Raise your hand if you will do anything to eliminate or shorten some of the meltdowns that come along with that cute, tank full of emotions, child of yours (arm up over here). Parenthood is tough for anyone and everyone and takes every ounce of patience you thought you had and then some.
When my daughter’s pediatrician entered the room at her 3-year-old well checkup, she raised her eyebrows and asked how we were doing with an understanding smile and nod. She knows I’m a child life specialist and I jokingly (but not really) said how I really didn’t realize the meltdowns and challenging behaviors were so precisely timed to start the day before she turned 3. I mean seriously, I knew they were coming, but I still wanted to pretend it wasn’t!
In these days when meltdowns come more frequently than solo bathroom breaks, I have so much gratitude for the writers and illustrators who teach children healthy habits and strategies. Books are the one tool that never seems to fail to help children recognize, validate, and give healthy ways to cope with emotions is through books. Since children often need more than one time to learn and implement these little (okay big) lessons, books are a saving grace for this tired Mama!
I probably don’t need to be another voice telling parents how important it is to read to children from the get-go. We know it helps them understand the world around them, learn how to communicate, bond with caregivers, identify routines, and so much more. Reading to my children has truly been one of the most special experiences for me as a mother. Not only does it give me all of the feels to see them immersed in story, I feel so proud when I see them take away information they’ve learned to help themselves master a skill, understand emotions and identify ways to cope with stressful situations (just to name a few reasons).
Children’s books have been a guiding light to help me remember to step outside of my own agenda and remember on tough days that young children are full of big emotions whose brains are rapidly growing. When I focus on the normalcy and the reason why for their behavior, I find it easier for myself to remain calm and help them figure out how to calm and/or problem solve.
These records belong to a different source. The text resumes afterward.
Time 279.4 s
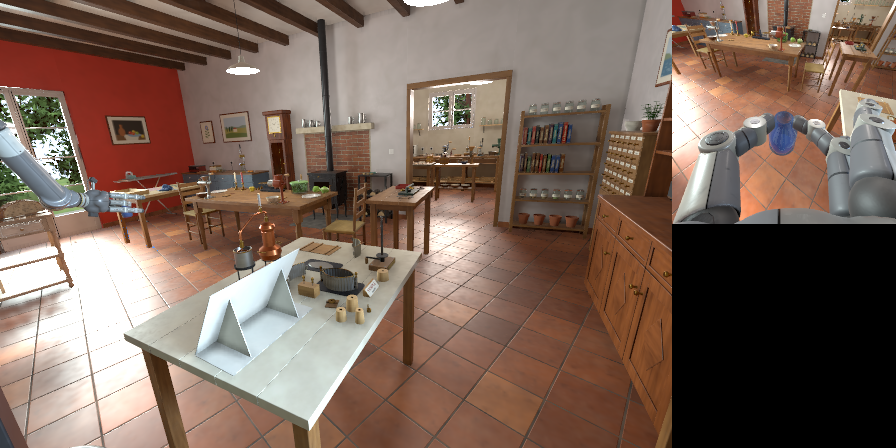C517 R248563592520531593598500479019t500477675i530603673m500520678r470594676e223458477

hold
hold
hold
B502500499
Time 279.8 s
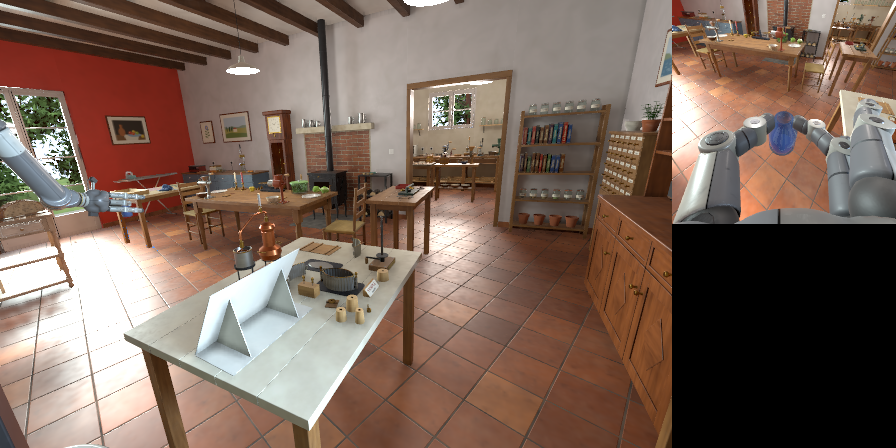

I typically will introduce new developmentally appropriate books to my three-year-old when she is calm and, in a place, she will listen. Then after it has been introduced, it is offered as a choice to help her calm down if it is available. Books have been a huge influence in helping her find ways to help herself calm. Often, she needs prompts or reminders, but she has also shown how capable she is to implement the strategies we or the ones from her books teach her. As an example, she has learned to stop, slow down and then try again when she is escalating due to frustration (disclaimer = less likely on no nap days). It feels incredible when I hear her from another room getting frustrated and it turns into her excitedly saying, “I did it! I tried again! It worked.”
“How do dinosaurs say I’m Mad?” by Jane Yolen and Mark Teague, is witty while teaching a great lesson about how to cope with anger. I love reading it with really dramatic facial expressions and watching my daughter playfully mimic me. Each page gives examples of what the dinosaur doesn’t do when mad (e.g. scream and shout, throw books, etc.) Then, as pictured below, it shares a healthy way to respond when feeling mad.
When the kids were napping one day, I had some fun taking photos. Squish/stress balls are one of my favorite tangible coping tools to give to kids and teens. I thought I would give this dino his very own squish ball, simply made with a bit of air in a water balloon. When I showed it to my girl, she had the sweetest amused reaction. It was surprise mixed with joy and excitement to play. Any bit of guilt or shame I had for using spare time for the pictures all made it seem WORTH IT.